A. Hypothetical scheme showing the steps for parallel-hierarchical processing of communication calls along a subcortical “what” stream in mustached bats. The scheme is based on what we know about processing of echolocation signals in the mustached bat’s auditory system (68). B. Flow-chart showing the parallel-hierarchical processing of auditory information and the origin of the “what” and “where” streams in the brain of rhesus monkeys.
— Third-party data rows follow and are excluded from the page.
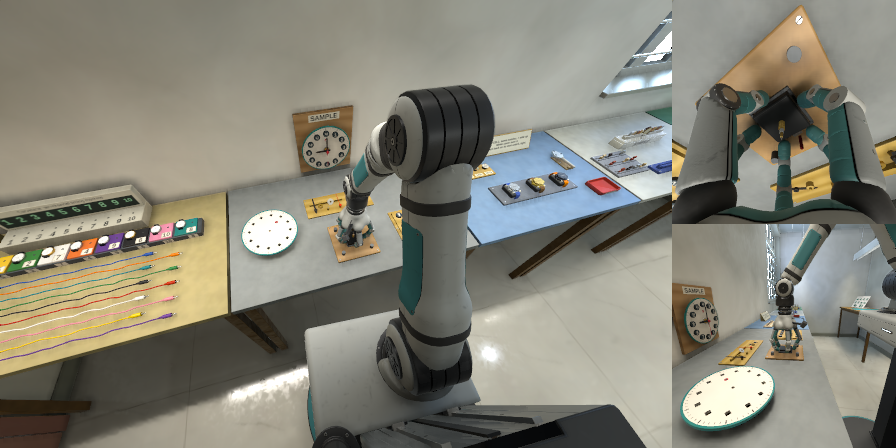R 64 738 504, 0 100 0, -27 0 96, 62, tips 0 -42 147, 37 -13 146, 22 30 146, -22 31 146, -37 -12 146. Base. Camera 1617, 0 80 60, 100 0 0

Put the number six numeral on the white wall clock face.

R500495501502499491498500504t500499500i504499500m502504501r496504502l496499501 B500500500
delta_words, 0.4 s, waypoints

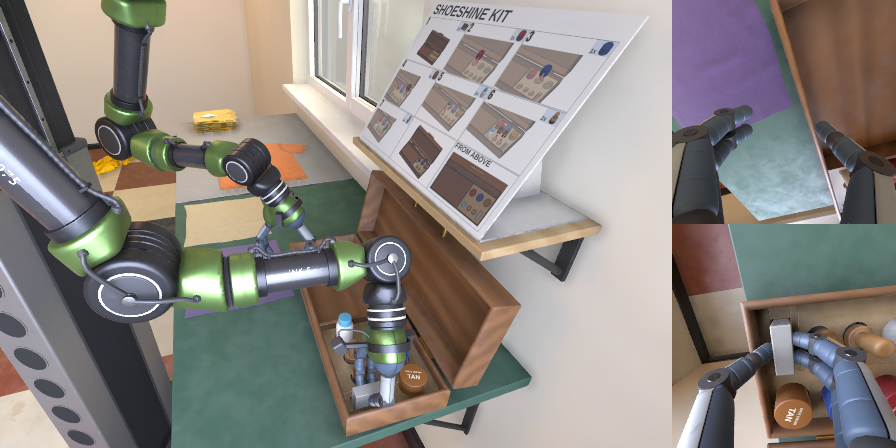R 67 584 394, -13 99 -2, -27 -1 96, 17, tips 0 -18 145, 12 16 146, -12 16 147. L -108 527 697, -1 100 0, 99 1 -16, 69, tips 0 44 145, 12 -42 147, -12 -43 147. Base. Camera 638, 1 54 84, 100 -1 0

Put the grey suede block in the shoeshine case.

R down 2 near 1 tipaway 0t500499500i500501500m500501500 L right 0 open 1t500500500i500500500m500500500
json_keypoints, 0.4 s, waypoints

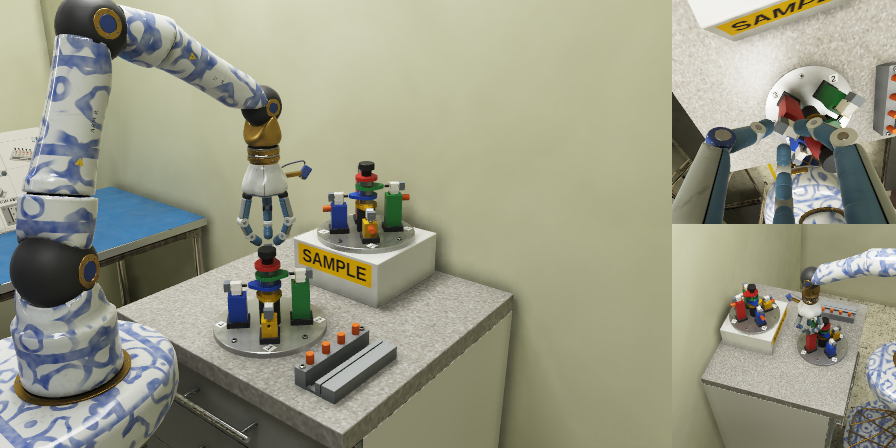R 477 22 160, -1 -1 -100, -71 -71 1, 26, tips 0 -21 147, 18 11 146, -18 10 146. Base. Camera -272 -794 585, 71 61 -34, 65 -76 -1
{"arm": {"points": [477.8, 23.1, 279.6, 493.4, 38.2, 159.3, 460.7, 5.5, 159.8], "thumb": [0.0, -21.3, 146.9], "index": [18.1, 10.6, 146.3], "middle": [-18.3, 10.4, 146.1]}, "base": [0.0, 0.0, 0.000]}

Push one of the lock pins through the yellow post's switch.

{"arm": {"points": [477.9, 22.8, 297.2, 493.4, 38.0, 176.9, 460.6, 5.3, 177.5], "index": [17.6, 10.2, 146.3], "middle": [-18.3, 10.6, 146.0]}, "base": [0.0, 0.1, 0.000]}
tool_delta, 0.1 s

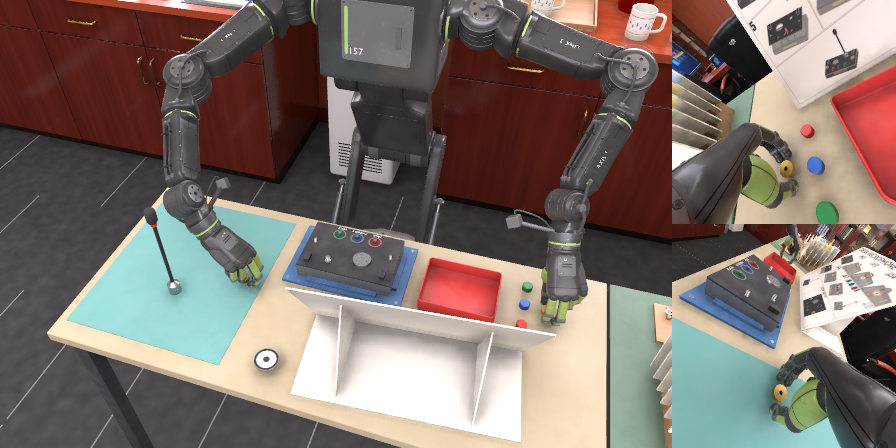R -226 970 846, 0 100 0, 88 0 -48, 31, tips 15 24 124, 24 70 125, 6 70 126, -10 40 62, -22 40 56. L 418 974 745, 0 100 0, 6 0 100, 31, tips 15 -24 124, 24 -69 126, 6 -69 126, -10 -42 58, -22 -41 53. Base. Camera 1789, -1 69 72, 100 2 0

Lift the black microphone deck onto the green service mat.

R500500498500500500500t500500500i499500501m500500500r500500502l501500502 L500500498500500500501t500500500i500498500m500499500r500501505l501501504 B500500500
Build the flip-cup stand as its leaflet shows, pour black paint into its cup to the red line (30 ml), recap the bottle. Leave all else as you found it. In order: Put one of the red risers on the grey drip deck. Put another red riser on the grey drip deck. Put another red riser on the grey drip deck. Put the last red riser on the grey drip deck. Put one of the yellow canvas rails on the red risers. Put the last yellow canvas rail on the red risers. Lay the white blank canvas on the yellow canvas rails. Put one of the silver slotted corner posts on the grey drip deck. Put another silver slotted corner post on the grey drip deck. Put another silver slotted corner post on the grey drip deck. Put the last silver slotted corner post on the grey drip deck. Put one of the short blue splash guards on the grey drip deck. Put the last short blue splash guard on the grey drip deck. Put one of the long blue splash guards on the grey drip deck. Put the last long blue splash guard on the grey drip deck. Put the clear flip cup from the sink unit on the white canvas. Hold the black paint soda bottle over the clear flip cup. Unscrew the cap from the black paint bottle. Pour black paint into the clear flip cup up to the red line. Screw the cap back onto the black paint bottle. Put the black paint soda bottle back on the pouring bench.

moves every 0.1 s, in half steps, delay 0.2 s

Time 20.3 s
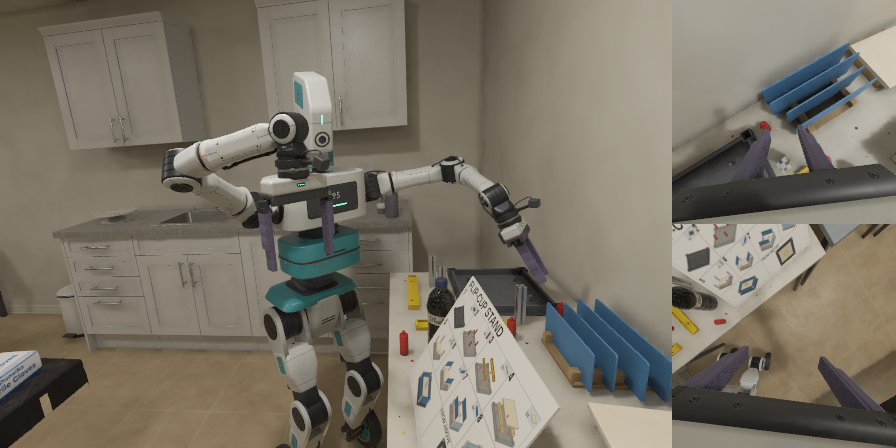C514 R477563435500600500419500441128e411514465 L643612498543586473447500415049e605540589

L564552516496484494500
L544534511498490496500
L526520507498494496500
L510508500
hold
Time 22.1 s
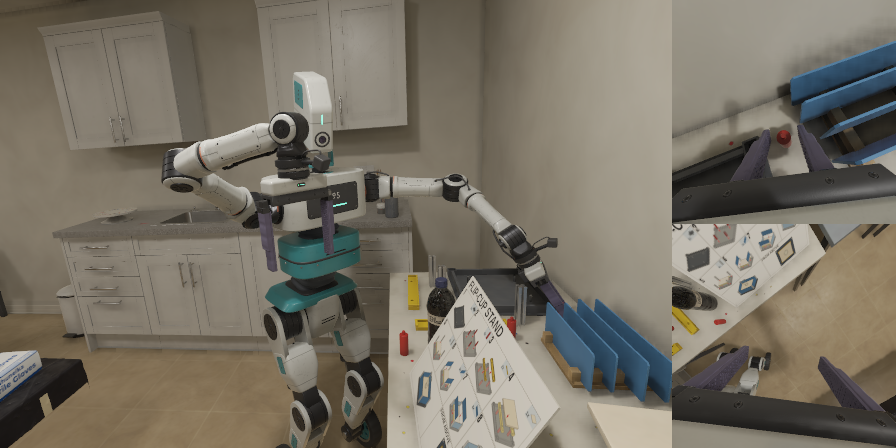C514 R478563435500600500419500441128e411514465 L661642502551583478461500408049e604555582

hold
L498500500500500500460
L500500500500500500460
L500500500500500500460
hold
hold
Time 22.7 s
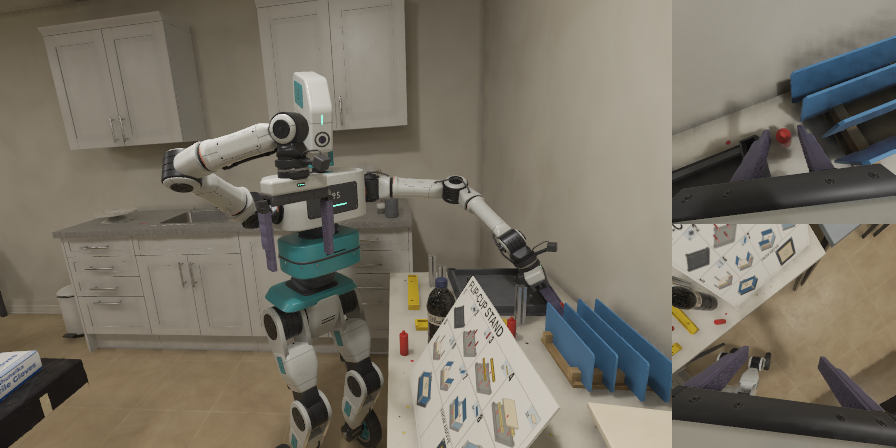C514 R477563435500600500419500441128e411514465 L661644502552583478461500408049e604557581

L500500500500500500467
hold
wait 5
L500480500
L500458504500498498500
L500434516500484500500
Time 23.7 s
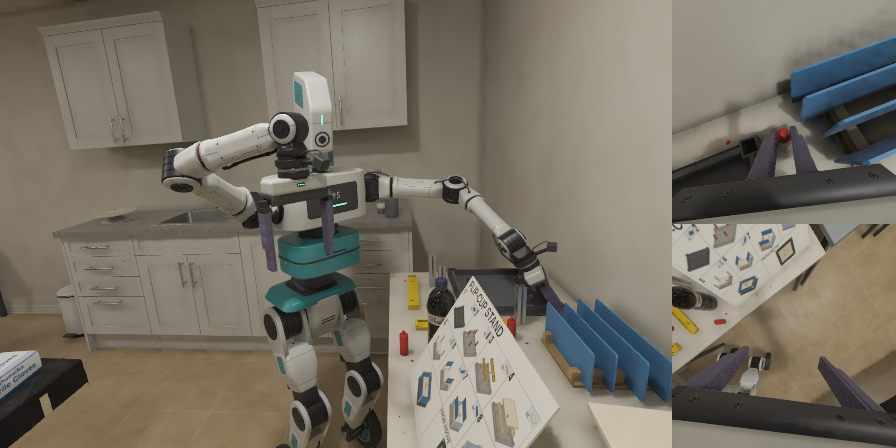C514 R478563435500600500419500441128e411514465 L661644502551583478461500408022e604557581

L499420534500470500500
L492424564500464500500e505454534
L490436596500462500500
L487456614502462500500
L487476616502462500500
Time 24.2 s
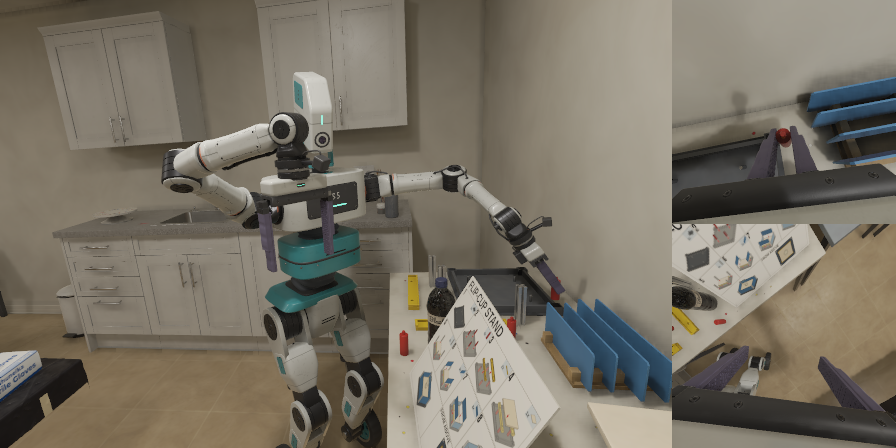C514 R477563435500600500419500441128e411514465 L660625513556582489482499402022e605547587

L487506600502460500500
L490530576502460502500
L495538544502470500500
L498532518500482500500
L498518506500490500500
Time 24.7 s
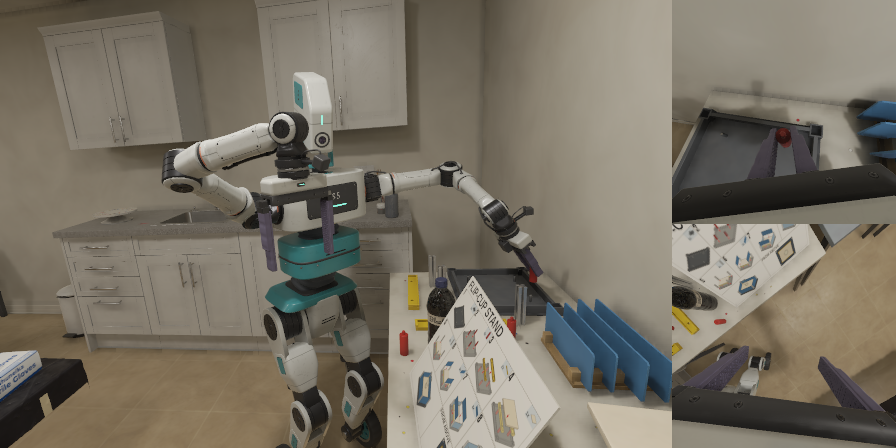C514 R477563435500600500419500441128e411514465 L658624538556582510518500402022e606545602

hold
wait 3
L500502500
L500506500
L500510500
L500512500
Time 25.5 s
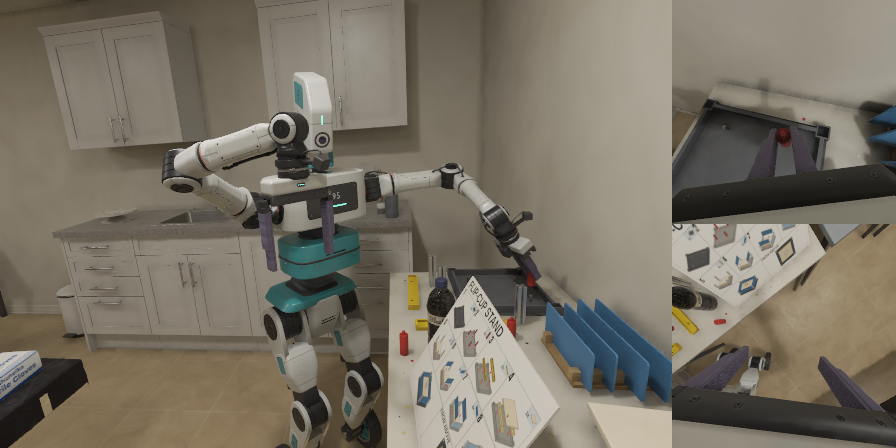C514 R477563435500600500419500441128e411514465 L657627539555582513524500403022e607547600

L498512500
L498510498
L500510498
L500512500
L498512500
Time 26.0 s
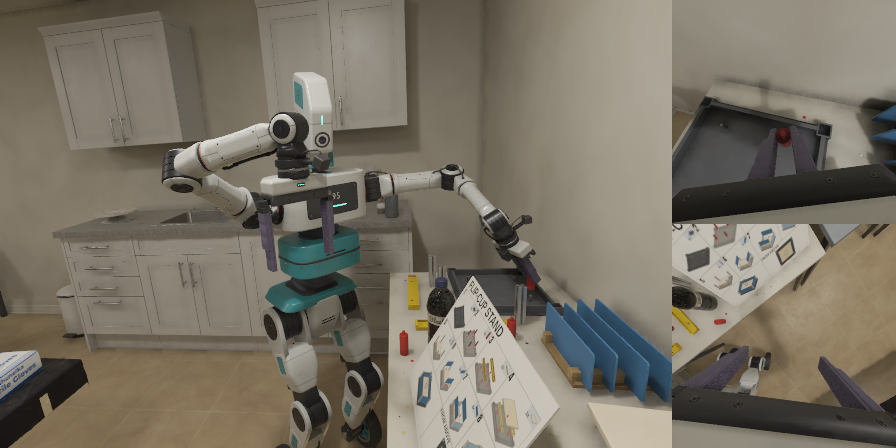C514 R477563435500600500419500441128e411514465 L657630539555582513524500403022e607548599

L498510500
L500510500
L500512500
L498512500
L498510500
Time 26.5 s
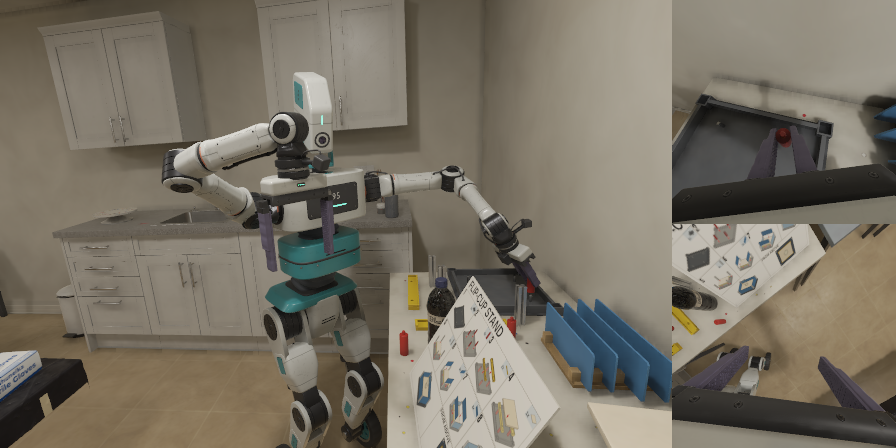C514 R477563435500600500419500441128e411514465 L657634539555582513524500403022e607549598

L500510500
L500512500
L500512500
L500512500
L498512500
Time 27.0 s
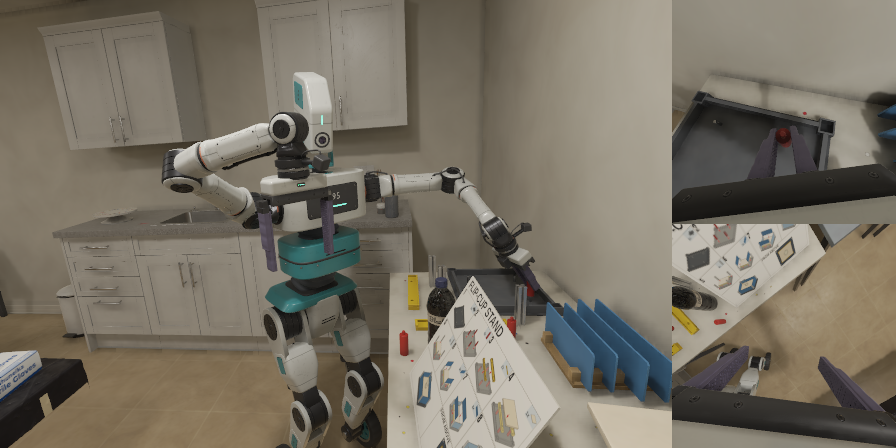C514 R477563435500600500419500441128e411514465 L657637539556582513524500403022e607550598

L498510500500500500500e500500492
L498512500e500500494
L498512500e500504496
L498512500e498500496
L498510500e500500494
DCN, dorsal cochlear nucleus, VCN, ventral cochlear nucleus, ICx, external nucleus of the inferior colliculus; ICc, central nucleus of the inferior colliculus; MGm, MGv, MGd, medial, ventral and dorsal divisions, respectively, of the medial geniculate body; bDFM, bent downward FM; bUFM, bent upward FM; dRFM, descending rippled FM; fSFM, fixed sinusoidal FM; QCFl, long quasi CF; QCFs, short quasi CF.

Figure 7

Neural responses (PSTHs above and dot rasters below) showing preference for upward versus downward frequency modulated sweeps in (A) the DSCF area in mustached bats (95), and (B) the rhesus monkey auditory cortex. Responses in the rhesus monkey also show a tuning to the slope of the upward FM. Bin width = 5 ms.

Figure 8

A and B. Bar graphs for the peak firing rate of two single neuron responses in the DSCF area in mustached bats showing both invariance and variation of responses to different amplitudes of simple syllabic call types (1 to 14). C. Bar graphs of responses of a cortical neuron to 14 syllables and their variants. Variants are produced by shifting the fundamental frequency and harmonic spectrum of the waveform by ±1, ±2, and ±3 standard deviation (s.d.) from the mean of the natural variation in call types. Neuron responds with different response magnitudes to several variants of the same syllable type. Neural response invariance possibly underlies the phenomenon of perceptual invariance, but appears to be absent in the AC. Each stimulus presentation was repeated 10 times. Bin width = 10 ms.

Figure 9

Functional organization of the “what” (pink) and “where” (green) cortical processing streams in (A) primates, and (B) as hypothesized for mustached bats. The bat model is divided into a core system for auditory analysis of echoes and calls and an extended system for the processing of meaning gleaned from echoes and calls. aFAF and pFAF, anterior and posterior frontal auditory fields,; MGd and MGv, dorsal and ventral medial geniculate nuclei; SGn, suprageniculate nucleus; Numbers refer to Brodmann areas.